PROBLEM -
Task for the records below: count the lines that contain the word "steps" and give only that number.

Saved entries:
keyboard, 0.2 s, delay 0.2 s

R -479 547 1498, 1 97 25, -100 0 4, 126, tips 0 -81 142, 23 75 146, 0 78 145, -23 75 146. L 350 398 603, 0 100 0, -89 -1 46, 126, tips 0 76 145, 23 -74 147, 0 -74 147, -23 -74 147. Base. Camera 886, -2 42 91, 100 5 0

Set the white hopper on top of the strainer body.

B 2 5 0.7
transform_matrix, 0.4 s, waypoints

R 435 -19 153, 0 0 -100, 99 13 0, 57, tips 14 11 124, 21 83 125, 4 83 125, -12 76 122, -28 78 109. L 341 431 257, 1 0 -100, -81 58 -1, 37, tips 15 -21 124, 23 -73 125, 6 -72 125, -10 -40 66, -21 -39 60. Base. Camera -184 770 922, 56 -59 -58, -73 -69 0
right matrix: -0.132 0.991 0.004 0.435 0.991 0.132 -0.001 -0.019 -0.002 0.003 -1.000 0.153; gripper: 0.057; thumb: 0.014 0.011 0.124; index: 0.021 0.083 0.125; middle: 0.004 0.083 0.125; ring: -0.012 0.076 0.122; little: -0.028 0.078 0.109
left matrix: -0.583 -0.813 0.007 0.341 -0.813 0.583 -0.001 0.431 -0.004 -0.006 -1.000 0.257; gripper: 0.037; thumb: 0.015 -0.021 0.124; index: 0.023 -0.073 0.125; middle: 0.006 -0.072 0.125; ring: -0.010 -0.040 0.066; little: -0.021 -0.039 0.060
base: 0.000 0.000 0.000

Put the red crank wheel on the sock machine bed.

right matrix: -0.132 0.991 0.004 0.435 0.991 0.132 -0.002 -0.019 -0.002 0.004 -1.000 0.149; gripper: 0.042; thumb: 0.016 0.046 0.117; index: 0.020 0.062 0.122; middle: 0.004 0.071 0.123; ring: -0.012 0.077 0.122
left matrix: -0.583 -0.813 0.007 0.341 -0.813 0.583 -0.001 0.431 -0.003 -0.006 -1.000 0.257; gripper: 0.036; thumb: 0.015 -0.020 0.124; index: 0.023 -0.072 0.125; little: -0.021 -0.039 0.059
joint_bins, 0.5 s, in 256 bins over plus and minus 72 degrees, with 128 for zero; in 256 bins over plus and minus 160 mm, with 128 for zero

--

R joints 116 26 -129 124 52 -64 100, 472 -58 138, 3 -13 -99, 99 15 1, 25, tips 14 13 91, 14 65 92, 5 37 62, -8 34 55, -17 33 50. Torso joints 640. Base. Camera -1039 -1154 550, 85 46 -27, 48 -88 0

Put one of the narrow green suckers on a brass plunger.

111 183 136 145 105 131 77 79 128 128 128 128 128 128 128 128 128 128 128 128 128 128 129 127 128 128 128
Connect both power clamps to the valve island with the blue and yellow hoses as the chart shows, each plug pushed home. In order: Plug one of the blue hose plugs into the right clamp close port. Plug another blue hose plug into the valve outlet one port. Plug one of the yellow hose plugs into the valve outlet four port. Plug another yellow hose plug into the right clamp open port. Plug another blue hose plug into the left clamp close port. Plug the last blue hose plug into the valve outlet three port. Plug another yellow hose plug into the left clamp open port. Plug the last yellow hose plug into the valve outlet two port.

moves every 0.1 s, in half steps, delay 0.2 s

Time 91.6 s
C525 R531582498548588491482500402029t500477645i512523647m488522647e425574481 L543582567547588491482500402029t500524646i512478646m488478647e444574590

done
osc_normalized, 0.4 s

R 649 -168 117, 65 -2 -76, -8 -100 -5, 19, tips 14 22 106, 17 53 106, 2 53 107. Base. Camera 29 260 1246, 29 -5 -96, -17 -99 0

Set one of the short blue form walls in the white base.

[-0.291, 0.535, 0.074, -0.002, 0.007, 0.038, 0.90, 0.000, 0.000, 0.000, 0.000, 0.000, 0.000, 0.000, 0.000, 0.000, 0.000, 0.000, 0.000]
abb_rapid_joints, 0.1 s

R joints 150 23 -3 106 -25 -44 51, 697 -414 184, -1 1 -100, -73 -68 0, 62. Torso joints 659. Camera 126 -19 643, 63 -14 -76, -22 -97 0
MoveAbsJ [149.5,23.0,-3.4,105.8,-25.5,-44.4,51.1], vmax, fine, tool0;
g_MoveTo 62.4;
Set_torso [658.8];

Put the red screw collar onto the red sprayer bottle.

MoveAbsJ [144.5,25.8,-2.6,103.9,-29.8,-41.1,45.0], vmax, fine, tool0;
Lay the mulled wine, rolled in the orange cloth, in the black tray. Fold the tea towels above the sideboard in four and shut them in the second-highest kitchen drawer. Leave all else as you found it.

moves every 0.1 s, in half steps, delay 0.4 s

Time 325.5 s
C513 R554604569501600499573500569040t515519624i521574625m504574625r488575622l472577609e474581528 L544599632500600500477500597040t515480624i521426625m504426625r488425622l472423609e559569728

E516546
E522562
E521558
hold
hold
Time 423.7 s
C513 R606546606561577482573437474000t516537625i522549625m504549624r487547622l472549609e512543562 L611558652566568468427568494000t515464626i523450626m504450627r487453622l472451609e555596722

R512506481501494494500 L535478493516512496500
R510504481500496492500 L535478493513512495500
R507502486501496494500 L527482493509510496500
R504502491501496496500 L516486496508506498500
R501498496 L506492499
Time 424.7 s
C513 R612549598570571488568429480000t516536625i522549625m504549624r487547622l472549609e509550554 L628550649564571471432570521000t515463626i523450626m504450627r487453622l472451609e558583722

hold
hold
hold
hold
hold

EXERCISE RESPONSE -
2